In the discursive field of procedural game rhetoric, some judgment is always coherent with the experience of activity in the virtual world. The rhetorical format of a video game is realized through three cyclical components: 1) visual fixation of some screen-game situation; 2) the reaction (through the available interfaces) of the player to this situation; 3) changing the game situation, which requires a new response. And this whole form of the existence of a video game allows you to broadcast certain messages. In turn, the situation of reading these messages is non-linear, allowing for many interpretations. Therefore, the player in relation to the procedurally readable text of the game finds himself in the position of a hermeneut, revealing its meanings. The procedural narrative of the game is read through permanent hypothesis testing through direct gameplay, successes and failures, programmed game rules.

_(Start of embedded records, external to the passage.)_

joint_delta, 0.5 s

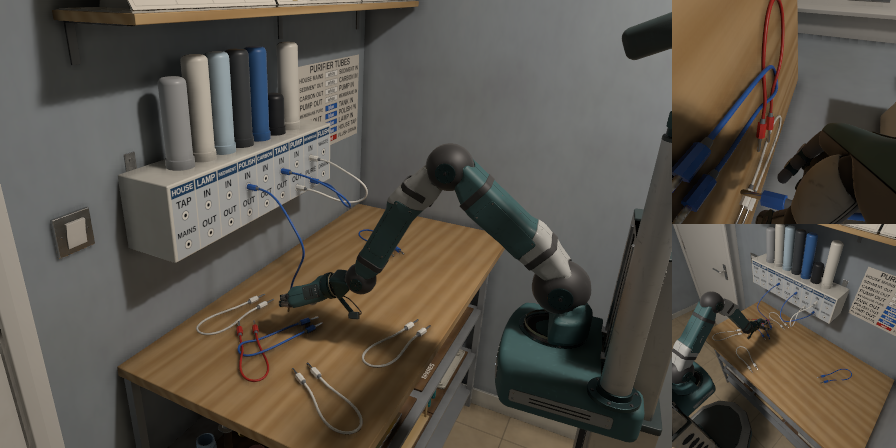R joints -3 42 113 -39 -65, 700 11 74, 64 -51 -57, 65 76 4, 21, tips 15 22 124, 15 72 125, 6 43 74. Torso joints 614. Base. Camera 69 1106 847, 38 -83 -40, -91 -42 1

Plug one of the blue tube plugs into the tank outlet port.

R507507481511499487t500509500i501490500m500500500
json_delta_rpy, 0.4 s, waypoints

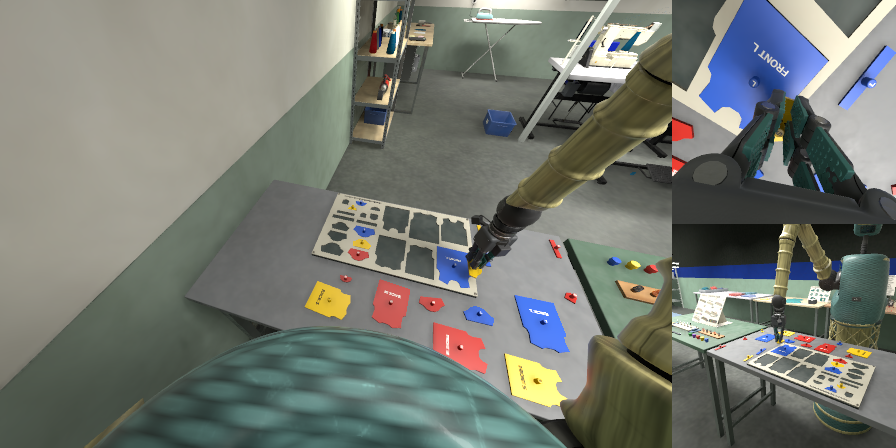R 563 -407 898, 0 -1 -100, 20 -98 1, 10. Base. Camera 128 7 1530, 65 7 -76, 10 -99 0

Among the theories expanding the functionality of procedural rhetoric, R. Kolbi's concept deserves special attention, which extends it to the sphere of pedagogical practice. The author comes to the conclusion that games are special "multimodal systems" with a set of basic instructions and rules. In turn, the game, according to Bogost's theory, can be represented as a system based on pedagogical rules that can positively affect the improvement of a person's skills and competencies. This opens up the possibility of implementing procedural and rhetorical practices and techniques in the field of education.

In the context of the theory and practice of education, video games can be considered in two main aspects - methodological and instrumental-practical. In the first case, video games are defined as a specially organized system of activities with their own architectonics of incentives and rewards. These principles of game interactions are carried over to non-game areas, in particular education. This model of conceptual game implantation in scientific research discourse and sociocultural practice is called gamification.

In the instrumental and practical aspect, video games are used in teaching directly as a software carrier of educationally useful information. This direction is implemented in the practice of Digital Game Based Learning. It should be emphasized right away that gamification is not the same as the Digital Game Based Learning strategy [29, p. 220-221]. The latter is based on the use of the video games themselves for educational purposes, and gamification borrows from games only the structure, the methodology for organizing game activities, transferring it into the educational process.

Gamification is primarily addressed to the entertainment basis of video games; gameplay practices act as a self-sufficient (in the aspect of actualization for a person) process that

enjoys a stable attractiveness. Here, the logic and design of the game construction act as a new method of organizing educational activities, stimulating, first of all, motivation. It is important to emphasize that gamification changes the form of organization of activities, while its content should remain the same [30, p. 61]. The key feature of the implementation of gamification, which distinguishes it from other gaming techniques, is its non-imitative nature, it is always implemented in the reference reality with its objective conditions.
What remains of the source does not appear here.